Cette prière nocturne était redoutable aux démons, qui redoublaient leurs assauts au milieu de la nuit.
Une fois, l'un d'eux jeta sur elle la mèche enflammée d'une veilleuse.
Les
vêtements d'Irène commencèrent aussitôt à prendre feu. Mais elle
restait inébranlable, et elle aurait été complètement consumée si une
moniale, réveillée par l'odeur de la chair et des vêtements calcinés,
n'était entrée dans sa cellule en forçant la porte.

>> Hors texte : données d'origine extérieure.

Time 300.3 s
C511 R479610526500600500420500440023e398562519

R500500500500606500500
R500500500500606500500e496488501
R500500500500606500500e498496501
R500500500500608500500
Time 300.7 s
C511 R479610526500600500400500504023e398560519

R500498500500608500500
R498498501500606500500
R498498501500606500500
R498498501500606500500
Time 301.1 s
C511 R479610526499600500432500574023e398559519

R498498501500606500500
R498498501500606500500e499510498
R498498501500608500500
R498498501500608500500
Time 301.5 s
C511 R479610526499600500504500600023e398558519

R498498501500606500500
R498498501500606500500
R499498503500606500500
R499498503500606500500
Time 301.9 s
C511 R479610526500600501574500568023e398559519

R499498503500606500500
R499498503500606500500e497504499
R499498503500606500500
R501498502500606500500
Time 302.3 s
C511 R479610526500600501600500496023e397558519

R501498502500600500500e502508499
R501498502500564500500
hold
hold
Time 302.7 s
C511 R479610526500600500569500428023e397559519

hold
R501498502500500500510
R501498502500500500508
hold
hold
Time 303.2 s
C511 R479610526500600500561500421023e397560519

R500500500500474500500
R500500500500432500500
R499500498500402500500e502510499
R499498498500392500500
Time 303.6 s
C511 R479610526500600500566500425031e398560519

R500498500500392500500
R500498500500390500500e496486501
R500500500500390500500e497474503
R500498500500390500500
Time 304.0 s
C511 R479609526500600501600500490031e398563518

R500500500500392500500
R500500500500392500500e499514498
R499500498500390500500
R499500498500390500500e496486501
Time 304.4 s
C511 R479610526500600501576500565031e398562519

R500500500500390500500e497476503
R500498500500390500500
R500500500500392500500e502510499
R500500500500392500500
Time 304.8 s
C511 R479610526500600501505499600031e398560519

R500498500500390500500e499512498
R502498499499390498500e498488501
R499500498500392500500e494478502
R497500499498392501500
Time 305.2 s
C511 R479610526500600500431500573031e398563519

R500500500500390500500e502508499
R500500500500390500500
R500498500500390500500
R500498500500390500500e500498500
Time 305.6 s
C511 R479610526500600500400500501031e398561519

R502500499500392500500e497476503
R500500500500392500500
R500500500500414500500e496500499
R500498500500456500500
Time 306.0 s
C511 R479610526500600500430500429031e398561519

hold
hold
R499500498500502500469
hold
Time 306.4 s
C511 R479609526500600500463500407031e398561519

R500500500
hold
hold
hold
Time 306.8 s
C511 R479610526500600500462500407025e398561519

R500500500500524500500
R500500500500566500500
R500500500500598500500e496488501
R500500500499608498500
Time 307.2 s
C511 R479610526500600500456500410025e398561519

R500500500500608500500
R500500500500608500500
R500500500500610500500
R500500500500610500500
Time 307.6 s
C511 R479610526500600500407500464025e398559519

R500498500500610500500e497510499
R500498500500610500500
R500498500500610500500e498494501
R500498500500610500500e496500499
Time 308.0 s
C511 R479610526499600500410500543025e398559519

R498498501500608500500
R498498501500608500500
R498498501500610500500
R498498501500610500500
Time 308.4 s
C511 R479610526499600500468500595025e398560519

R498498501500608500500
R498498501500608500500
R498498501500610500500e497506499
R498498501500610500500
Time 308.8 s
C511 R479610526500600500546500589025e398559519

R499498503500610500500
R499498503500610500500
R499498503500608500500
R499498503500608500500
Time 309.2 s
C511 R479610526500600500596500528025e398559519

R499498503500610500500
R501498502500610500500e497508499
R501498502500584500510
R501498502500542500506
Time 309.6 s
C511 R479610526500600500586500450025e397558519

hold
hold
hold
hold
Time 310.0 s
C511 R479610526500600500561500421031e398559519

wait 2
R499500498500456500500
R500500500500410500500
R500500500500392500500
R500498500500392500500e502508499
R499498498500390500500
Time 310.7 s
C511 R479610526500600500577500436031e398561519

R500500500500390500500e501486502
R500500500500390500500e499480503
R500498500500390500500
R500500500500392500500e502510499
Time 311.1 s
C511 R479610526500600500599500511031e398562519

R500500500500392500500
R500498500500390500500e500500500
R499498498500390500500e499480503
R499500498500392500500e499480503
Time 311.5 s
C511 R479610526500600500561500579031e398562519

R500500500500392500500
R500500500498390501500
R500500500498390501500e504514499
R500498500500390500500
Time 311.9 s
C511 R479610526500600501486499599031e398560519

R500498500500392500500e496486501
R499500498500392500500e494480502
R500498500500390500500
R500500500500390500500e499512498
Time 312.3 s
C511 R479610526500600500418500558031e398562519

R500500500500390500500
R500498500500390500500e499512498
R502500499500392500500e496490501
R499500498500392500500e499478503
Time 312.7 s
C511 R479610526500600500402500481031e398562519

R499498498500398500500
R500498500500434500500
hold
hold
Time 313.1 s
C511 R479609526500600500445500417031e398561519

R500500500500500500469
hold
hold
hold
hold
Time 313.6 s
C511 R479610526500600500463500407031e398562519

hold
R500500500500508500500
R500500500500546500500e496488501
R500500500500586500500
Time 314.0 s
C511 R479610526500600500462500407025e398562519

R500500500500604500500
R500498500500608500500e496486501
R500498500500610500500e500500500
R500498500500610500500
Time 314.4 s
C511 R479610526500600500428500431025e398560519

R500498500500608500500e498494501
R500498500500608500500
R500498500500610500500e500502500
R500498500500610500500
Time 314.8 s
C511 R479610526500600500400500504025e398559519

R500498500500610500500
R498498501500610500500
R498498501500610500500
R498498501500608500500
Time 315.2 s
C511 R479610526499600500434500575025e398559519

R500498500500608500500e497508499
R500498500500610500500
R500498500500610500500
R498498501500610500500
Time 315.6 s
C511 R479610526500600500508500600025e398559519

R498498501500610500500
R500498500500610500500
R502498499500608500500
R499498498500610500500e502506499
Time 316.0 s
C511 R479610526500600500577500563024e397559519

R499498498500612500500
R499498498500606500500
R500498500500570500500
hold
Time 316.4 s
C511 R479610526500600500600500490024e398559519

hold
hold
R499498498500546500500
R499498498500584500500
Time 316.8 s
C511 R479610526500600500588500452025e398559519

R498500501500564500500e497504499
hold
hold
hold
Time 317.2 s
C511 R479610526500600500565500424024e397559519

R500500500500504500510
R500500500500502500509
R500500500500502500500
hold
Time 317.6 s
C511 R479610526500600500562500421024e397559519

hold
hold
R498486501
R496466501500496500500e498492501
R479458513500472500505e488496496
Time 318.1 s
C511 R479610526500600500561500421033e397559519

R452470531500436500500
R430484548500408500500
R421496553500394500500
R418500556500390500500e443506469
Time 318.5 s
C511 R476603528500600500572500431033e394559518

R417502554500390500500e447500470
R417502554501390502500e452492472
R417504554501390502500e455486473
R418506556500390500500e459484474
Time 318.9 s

Au sein de l'épaisse fumée, elle vit avec stupeur la Sainte en flammes, debout et impassible dans sa prière.
Comme
elle la bousculait en s'efforçant d'éteindre les flammes, Irène baissa
les bras et lui dit sur un ton de reproche : « Pourquoi m'avoir privée
d'une telle jouissance par ton intervention intempestive ? Un Ange se
tenait devant moi, en train de me tresser une couronne de fleurs
incorruptibles, telles que l'œil n'en a point vues, et il était prêt à
m'emporter quand tu l'as chassé. »
Et quand sa disciple arracha les lambeaux de tissus collés à sa chair, un merveilleux arôme remplit tout le Monastère.
Une
autre fois, un navigateur venu de Patmos, se présenta au Monastère et
donna à la Sainte trois pommes délicieuses, que l'Apôtre Saint Jean
l'avait chargé de lui remettre.
La première pomme suffit à la nourrir quarante jours, pendant lesquels
sa bouche dégagea une odeur incomparable ; elle distribua la seconde à
la communauté le Jeudi Saint, et garda la troisième comme un précieux
talisman, gage des biens incorruptibles du Paradis.
Grâce
à son esprit prophétique la bienheureuse Irène accomplit un grand
nombre d'autres miracles et prédit en particulier l'assassinat de
Bardas, suivi peu après par celui de Michel III(867), ainsi que la prise
du pouvoir par Basile le Macédonien.
Assistée
par Saint Basile le Grand et Sainte Anastasie Pharmacolytria, elle
guérit des possédés et sauva un de ses parents, que l'empereur méditait
de faire exécuter pour trahison, en apparaissant au souverain,
rayonnante et pleine de gloire.
L'empereur Basile reconnut son erreur, demanda pardon, et par la suite il montra sa bienveillance au profit du Monastère.
Sainte
Irène parvint à l'âge de cent trois ans, en ayant gardé toute sa
fraîcheur et sa beauté corporelle, signe de la beauté de son âme.
Son
Ange Gardien l'ayant avertie un an à l'avance de la date précise de son
décès, le jour venu elle rassembla les soeurs, leur désigna l'Higoumène
que Dieu avait choisie et, après les avoir exhortées à mépriser tout ce
qui est passager afin de vivre pour leur Epoux bien-aimé, elle ferma
paisiblement les yeux et remit son âme au Seigneur.
Inhumée
dans la chapelle du Saint Martyr Théodore, son tombeau exhalait en
permanence un suave parfum, manifestant à tous la faveur qu'elle avait
acquise auprès de Dieu, et jusqu'à nos jours Sainte Irène n'a pas cessé
d'intervenir en faveur de ceux qui l'invoquent avec confiance.